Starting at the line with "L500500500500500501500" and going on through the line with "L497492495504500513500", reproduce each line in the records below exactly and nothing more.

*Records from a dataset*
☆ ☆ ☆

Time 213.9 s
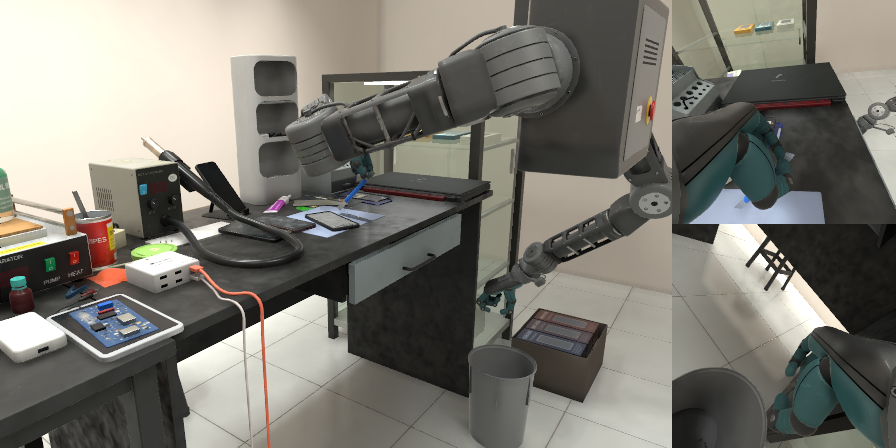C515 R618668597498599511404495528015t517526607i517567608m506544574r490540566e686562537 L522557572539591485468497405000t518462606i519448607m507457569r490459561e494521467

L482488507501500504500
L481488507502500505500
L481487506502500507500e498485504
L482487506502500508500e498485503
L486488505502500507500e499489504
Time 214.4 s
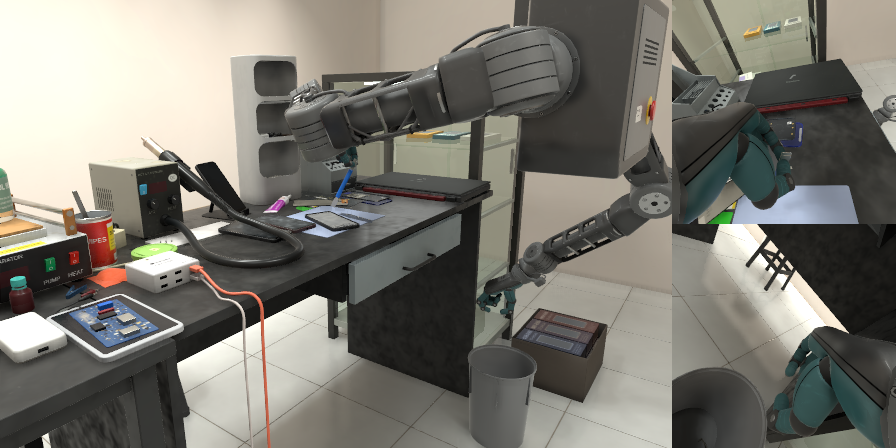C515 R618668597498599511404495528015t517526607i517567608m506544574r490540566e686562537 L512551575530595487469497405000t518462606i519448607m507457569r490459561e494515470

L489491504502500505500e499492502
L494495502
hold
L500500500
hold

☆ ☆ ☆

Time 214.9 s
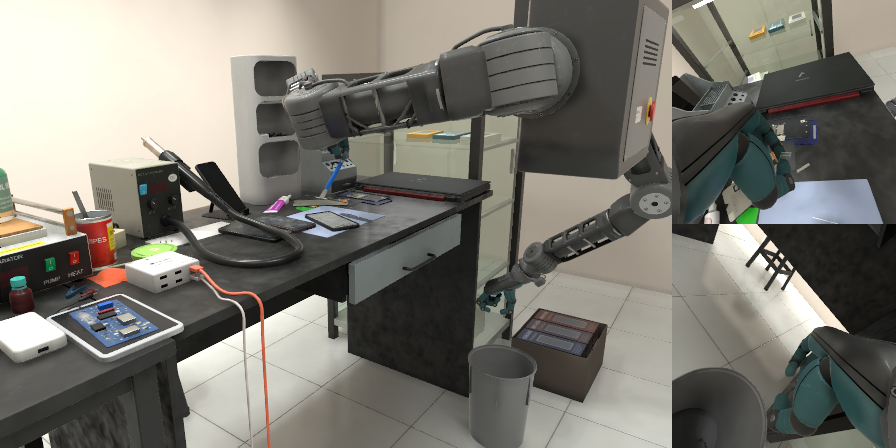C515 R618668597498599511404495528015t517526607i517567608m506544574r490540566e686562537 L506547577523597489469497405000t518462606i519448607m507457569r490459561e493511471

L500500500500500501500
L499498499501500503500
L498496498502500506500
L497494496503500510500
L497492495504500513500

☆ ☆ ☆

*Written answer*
L500500500500500501500
L499498499501500503500
L498496498502500506500
L497494496503500510500
L497492495504500513500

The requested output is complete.